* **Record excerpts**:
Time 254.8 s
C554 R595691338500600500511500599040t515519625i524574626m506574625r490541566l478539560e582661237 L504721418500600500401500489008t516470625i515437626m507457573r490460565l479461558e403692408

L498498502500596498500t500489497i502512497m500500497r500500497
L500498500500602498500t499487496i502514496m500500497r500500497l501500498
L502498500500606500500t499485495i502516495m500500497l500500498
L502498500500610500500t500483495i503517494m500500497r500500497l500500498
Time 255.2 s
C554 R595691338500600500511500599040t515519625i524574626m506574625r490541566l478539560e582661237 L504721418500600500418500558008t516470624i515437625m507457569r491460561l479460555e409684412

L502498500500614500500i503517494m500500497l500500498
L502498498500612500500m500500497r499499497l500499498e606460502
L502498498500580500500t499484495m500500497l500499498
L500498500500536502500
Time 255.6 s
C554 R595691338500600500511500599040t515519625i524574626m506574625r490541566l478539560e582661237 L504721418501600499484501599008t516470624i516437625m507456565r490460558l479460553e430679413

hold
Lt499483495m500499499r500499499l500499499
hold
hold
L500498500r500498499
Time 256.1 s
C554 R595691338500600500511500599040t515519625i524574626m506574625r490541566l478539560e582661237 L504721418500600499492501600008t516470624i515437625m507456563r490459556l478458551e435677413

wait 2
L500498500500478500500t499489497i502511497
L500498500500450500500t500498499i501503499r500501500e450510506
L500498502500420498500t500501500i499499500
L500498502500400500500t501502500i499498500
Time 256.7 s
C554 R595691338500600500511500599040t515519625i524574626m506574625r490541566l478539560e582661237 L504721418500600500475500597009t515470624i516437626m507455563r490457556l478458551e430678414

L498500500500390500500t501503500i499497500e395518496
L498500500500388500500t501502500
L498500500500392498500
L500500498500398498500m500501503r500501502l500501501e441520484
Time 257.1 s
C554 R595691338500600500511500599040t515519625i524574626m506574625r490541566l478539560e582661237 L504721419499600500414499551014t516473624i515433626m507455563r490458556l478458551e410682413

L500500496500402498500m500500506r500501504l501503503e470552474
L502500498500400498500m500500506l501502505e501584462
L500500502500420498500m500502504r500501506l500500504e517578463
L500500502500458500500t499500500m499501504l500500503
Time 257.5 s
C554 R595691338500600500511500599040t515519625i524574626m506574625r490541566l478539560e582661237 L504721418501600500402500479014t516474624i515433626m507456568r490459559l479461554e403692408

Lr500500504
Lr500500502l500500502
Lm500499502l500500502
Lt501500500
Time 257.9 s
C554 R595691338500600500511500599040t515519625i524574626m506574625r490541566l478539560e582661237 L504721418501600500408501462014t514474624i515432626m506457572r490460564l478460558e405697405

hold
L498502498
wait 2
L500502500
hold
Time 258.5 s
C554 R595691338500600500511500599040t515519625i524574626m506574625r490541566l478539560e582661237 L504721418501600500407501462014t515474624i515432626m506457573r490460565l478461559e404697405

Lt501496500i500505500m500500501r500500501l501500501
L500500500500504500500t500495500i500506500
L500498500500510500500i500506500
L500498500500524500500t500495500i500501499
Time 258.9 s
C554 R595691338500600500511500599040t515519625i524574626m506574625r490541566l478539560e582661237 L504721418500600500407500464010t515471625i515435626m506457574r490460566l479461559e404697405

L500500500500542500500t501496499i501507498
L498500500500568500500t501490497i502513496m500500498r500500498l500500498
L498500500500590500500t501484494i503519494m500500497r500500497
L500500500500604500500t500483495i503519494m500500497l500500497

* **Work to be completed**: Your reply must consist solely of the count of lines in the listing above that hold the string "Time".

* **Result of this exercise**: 10